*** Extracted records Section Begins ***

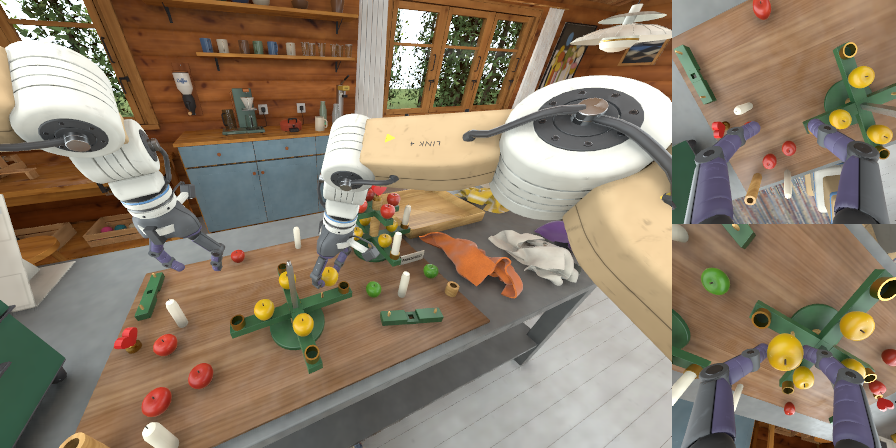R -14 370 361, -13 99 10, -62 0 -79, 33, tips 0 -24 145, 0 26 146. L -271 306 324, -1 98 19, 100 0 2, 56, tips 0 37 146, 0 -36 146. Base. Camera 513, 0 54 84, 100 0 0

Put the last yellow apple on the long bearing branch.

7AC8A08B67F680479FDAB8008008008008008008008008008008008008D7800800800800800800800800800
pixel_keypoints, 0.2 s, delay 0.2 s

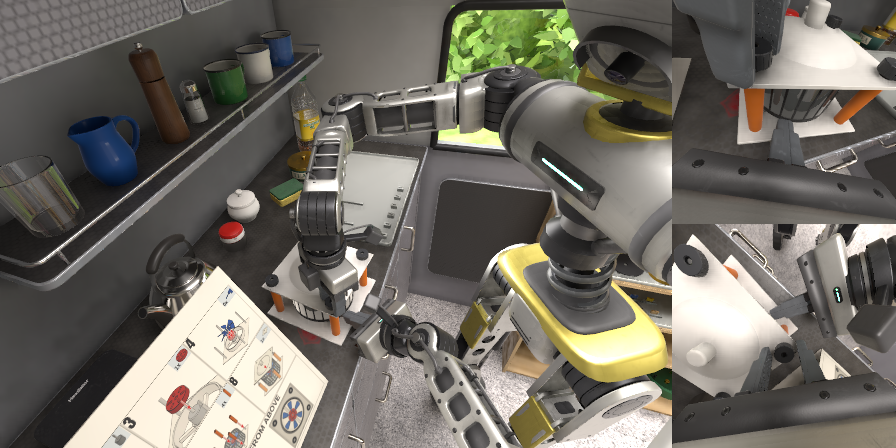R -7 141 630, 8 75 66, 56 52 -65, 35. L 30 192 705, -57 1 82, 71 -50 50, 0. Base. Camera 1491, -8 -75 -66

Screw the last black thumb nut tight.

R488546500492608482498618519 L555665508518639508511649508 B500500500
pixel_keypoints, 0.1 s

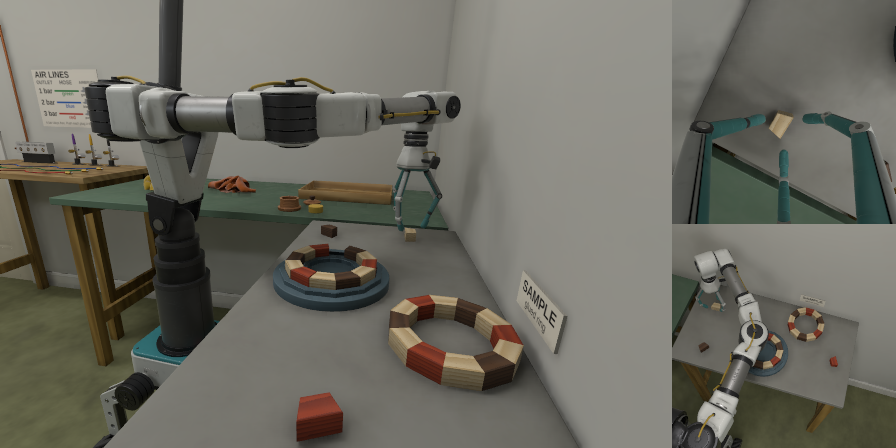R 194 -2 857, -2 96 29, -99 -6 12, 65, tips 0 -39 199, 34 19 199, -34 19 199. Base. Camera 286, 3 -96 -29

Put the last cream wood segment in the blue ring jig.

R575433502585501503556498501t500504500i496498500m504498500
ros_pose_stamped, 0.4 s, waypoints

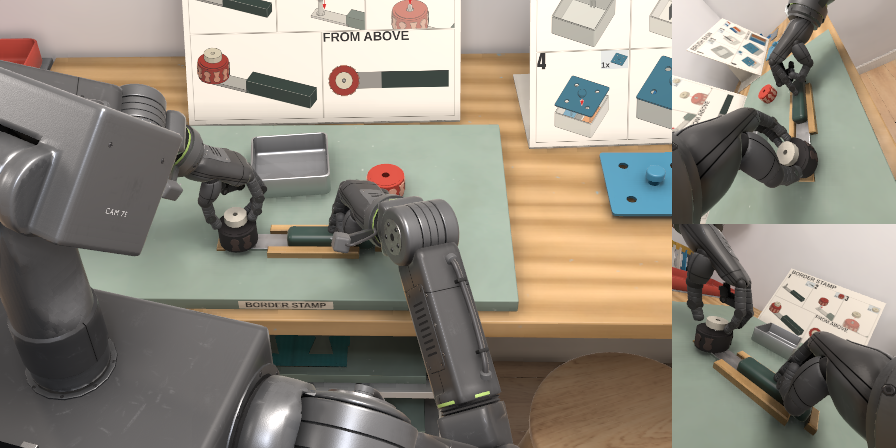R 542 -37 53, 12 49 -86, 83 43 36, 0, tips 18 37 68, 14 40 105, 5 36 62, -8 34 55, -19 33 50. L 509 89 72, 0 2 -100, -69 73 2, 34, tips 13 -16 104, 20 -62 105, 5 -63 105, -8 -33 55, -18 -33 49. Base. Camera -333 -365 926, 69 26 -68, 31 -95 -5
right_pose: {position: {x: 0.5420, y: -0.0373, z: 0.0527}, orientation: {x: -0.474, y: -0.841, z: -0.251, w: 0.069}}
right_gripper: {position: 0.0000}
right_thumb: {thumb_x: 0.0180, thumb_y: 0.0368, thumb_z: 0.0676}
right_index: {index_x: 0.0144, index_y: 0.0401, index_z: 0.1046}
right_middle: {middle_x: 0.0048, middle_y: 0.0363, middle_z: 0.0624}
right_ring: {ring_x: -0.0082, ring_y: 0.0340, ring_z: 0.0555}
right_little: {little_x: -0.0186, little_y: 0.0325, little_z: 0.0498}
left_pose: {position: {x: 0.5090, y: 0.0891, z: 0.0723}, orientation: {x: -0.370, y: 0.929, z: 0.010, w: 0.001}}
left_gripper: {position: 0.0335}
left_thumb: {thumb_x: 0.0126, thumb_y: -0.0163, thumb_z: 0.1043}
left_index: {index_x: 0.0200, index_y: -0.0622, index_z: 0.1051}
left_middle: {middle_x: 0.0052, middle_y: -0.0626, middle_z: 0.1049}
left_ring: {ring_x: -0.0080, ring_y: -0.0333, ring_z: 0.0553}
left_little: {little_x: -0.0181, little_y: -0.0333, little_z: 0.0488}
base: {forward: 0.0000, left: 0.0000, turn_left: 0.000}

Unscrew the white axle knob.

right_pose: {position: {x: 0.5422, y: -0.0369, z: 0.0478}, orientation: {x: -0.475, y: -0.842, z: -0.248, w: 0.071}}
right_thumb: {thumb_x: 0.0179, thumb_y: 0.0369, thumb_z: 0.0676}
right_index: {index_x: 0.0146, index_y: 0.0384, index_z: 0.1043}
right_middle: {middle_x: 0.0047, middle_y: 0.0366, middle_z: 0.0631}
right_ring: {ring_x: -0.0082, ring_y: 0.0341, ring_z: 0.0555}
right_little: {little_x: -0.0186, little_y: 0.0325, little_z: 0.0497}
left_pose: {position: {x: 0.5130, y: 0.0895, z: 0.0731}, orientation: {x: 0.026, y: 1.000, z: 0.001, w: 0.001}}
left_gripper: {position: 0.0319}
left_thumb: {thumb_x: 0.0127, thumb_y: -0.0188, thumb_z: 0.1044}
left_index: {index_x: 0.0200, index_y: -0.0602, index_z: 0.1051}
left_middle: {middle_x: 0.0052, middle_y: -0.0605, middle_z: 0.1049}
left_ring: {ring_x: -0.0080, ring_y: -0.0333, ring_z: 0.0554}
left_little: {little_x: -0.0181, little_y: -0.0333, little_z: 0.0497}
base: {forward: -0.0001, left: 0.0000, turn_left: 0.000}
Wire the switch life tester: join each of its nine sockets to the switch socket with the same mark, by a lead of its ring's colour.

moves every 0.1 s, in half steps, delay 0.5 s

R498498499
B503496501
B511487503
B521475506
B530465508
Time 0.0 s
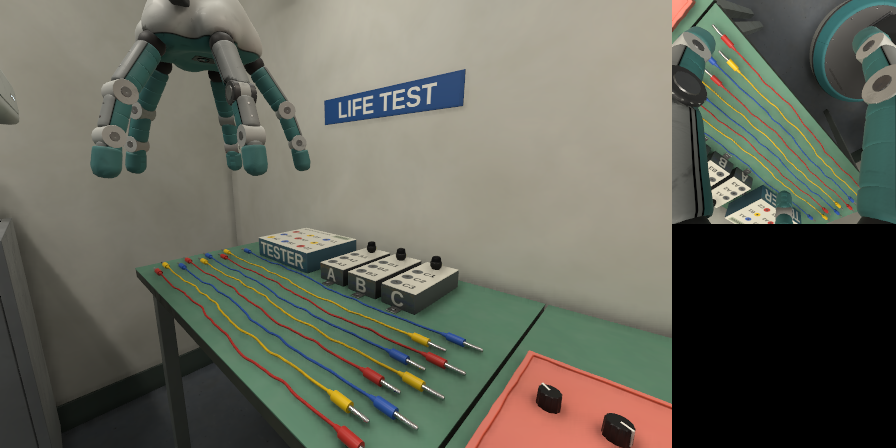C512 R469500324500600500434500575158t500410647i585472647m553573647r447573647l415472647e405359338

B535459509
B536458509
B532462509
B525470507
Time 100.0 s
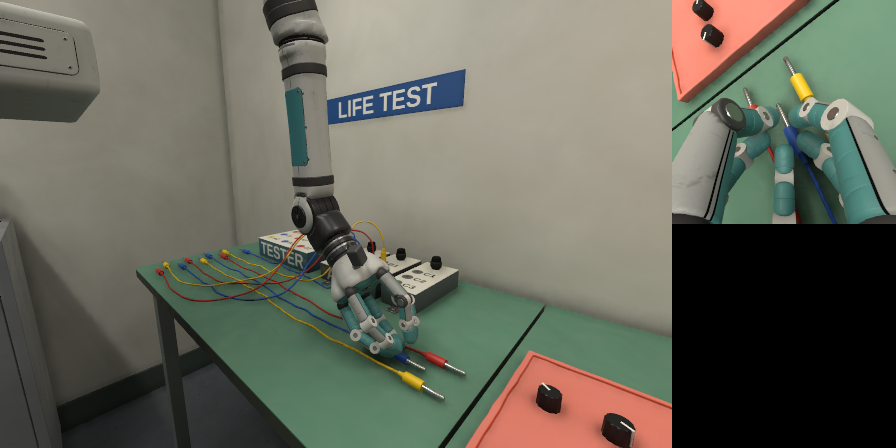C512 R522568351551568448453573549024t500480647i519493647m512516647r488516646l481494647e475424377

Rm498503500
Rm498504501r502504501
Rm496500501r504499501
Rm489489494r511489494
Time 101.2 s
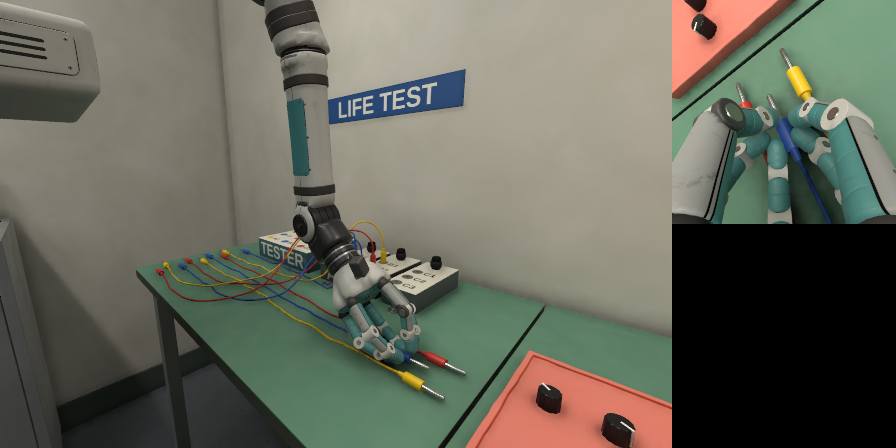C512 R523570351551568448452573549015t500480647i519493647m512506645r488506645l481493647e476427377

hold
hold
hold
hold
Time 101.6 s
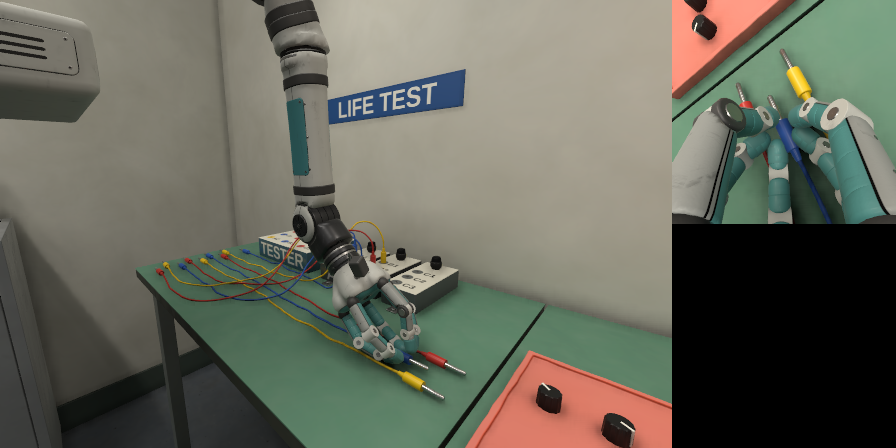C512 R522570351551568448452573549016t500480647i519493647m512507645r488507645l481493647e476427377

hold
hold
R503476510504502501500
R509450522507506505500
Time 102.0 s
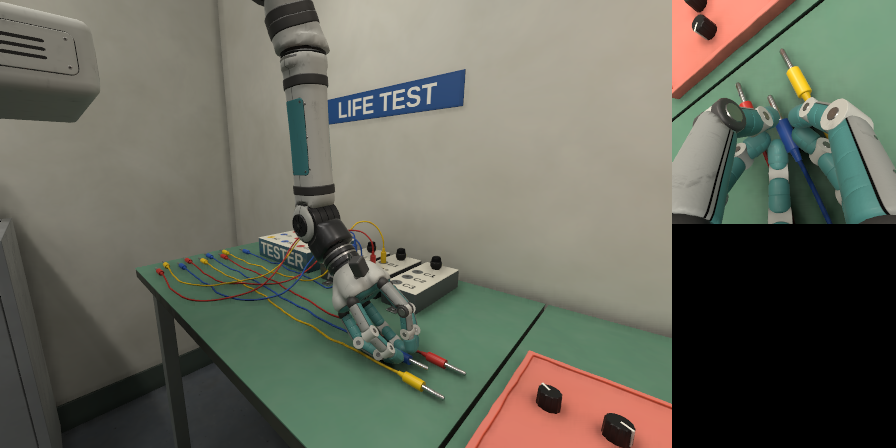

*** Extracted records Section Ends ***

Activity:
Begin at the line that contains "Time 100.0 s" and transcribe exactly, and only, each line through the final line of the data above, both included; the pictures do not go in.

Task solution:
Time 100.0 s
C512 R522568351551568448453573549024t500480647i519493647m512516647r488516646l481494647e475424377

Rm498503500
Rm498504501r502504501
Rm496500501r504499501
Rm489489494r511489494
Time 101.2 s
C512 R523570351551568448452573549015t500480647i519493647m512506645r488506645l481493647e476427377

hold
hold
hold
hold
Time 101.6 s
C512 R522570351551568448452573549016t500480647i519493647m512507645r488507645l481493647e476427377

hold
hold
R503476510504502501500
R509450522507506505500
Time 102.0 s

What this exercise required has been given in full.